You should demonstrate the use of overriding inherited methods by having some subclasses override methods at each of the two levels after the Animal superclass. For instance, an Animal may have a default eat method, but you may define alternate definitions for eat at the Feline or Cat level. You will choose which methods will be defined at which level and what is different about them.

Allow for the following special cases. When a Dog is given the exercise command by the Zookeeper, there is a 25% chance the dog will dig instead of roaming. When a Feline is given a sleep command, there is a 30% chance it will roam instead, a 30% chance it will make noise, and a 40% chance it will sleep. When a Pachyderm is given an exercise command, there is a 25% chance it will charge instead of roam. Use a random number function to generate these results.

In your internal program documentation, you should provide comments that clearly identify at least one instance of: abstraction, encapsulation, polymorphism, abstract class, and identity. For demonstrating polymorphism, it should be possible to issue method calls to the collection of all Animal instances in the Zoo regardless of their subclasses.

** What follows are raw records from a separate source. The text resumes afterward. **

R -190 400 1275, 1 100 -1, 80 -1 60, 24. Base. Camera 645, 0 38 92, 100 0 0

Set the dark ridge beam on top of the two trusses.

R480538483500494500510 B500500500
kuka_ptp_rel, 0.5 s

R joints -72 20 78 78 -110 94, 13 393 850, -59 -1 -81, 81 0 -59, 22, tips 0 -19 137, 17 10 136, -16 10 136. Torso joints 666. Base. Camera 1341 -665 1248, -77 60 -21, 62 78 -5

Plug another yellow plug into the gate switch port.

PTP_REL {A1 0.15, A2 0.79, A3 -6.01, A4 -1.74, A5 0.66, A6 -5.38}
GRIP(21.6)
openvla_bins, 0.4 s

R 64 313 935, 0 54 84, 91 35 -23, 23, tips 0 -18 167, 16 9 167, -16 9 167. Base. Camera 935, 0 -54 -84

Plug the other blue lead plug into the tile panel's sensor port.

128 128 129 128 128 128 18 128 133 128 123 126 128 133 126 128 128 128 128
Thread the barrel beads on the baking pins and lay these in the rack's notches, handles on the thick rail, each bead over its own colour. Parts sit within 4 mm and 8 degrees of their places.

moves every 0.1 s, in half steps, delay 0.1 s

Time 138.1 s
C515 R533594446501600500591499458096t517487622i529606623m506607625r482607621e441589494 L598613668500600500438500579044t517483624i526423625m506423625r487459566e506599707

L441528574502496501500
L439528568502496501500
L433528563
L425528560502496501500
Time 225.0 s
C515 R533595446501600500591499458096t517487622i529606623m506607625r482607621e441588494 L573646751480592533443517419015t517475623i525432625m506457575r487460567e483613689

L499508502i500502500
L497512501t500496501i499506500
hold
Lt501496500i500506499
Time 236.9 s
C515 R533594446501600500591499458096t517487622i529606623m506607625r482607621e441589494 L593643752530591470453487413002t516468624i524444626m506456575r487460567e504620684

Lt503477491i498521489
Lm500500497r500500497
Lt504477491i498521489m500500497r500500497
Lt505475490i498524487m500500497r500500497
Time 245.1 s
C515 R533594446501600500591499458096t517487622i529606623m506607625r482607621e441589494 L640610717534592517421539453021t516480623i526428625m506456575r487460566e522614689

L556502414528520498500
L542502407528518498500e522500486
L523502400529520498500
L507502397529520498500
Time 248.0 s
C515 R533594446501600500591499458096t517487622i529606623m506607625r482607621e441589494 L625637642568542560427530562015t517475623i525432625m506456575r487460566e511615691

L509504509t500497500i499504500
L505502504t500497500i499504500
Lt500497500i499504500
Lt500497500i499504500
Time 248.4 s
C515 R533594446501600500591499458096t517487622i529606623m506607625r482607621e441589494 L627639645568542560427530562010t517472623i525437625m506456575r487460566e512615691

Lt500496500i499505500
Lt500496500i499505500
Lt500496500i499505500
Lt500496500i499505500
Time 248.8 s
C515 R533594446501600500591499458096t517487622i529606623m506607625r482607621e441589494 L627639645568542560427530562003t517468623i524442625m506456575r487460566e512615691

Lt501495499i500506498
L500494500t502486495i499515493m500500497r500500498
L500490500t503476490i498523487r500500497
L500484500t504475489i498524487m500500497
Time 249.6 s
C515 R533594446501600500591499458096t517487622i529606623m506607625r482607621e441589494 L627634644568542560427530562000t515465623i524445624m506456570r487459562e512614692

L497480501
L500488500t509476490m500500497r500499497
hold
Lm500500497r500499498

Remember, in your internal program documentation, you must cite the source (by URL) of any code elements taken from online sources (such as Stack Overflow). You may not directly use or duplicate 
code being submitted by other students, although you may (and should) talk with others about solution approaches. You may want to credit fellow students or class staff for elements they helped with.

Run the program with a period of seven days. Collect all output from the Zookeeper actions and the Animals responses. You will likely need to initialize the program by creating instances of Animals and the Zookeeper; you will also need some form of a collection for the Animals in the Zoo.

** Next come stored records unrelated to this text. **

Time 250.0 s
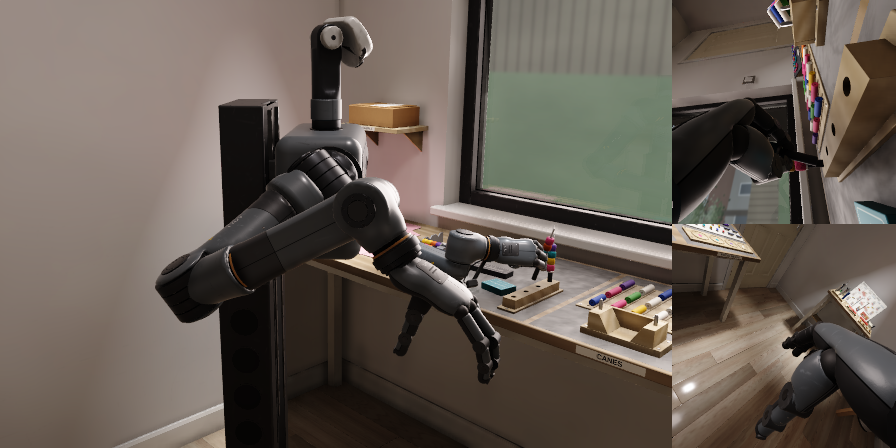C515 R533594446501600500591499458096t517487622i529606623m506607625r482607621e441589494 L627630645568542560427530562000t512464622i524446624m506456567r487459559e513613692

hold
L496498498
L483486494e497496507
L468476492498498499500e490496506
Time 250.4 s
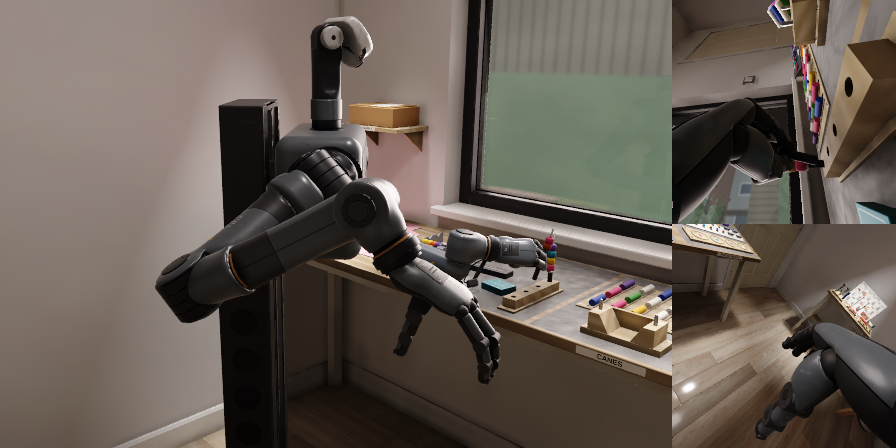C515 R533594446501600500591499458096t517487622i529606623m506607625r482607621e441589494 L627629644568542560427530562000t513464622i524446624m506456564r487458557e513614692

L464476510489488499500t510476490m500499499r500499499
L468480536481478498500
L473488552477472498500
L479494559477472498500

Capture the text output of the final program in an output text file called “dayatthezoo.out”. Your submission must include your Java code, a README (described below), and this output text file.

Grading Rubric:

This programming assignment is worth 50 points for each of the two/three team members.

10 points: Java code functionality (demonstrated in code and in the output text file) as requested, including flow of zoo activities and random elements. (-1 or -2 points for incomplete or missing behavior.)

15 points: Java code structure (the code must be completely OO-based using communicating objects, and should not include significant procedural style code) (-1 to -3 for poor commenting, excessive procedural code, or poor logic; -15 if not an OO solution as requested.)

15 points (3 points each): Internal code documentation (comments) highlighting examples of five OO

terms: abstraction, encapsulation, polymorphism, abstract class, and identity. (-1 to -3 for poor, incomplete, or missing terms.)

10 points: README Markdown document including project title, project team names, any comments or assumptions made for development, any issues encountered during development, and any special instructions to run the application. Use Markdown syntax to make the file more readable, including use of section headers. (-1 or -2 for incomplete or missing elements.)

There is no extra credit available for this assignment.

The project will be submitted by providing a GitHub Repository URL that contains: the code, the output text file, and the README Markdown file. All class staff must have access to the repo (if private).

Homework/Project 1 is Due at 12 Noon on Wednesday 9/16.

Assignments will be accepted late as follows. There is no late penalty within 4 hours of the due date/time. In the next 44 hours, the penalty for a late submission is 5%. In the next 48 hours after that the late penalty increases to 15% of the grade. After that point, assignments will not be accepted.

Late penalties will be waived for health or medical related issues (of course).

Use office hours, e-mail, or Piazza to reach the class staff regarding homework/project questions.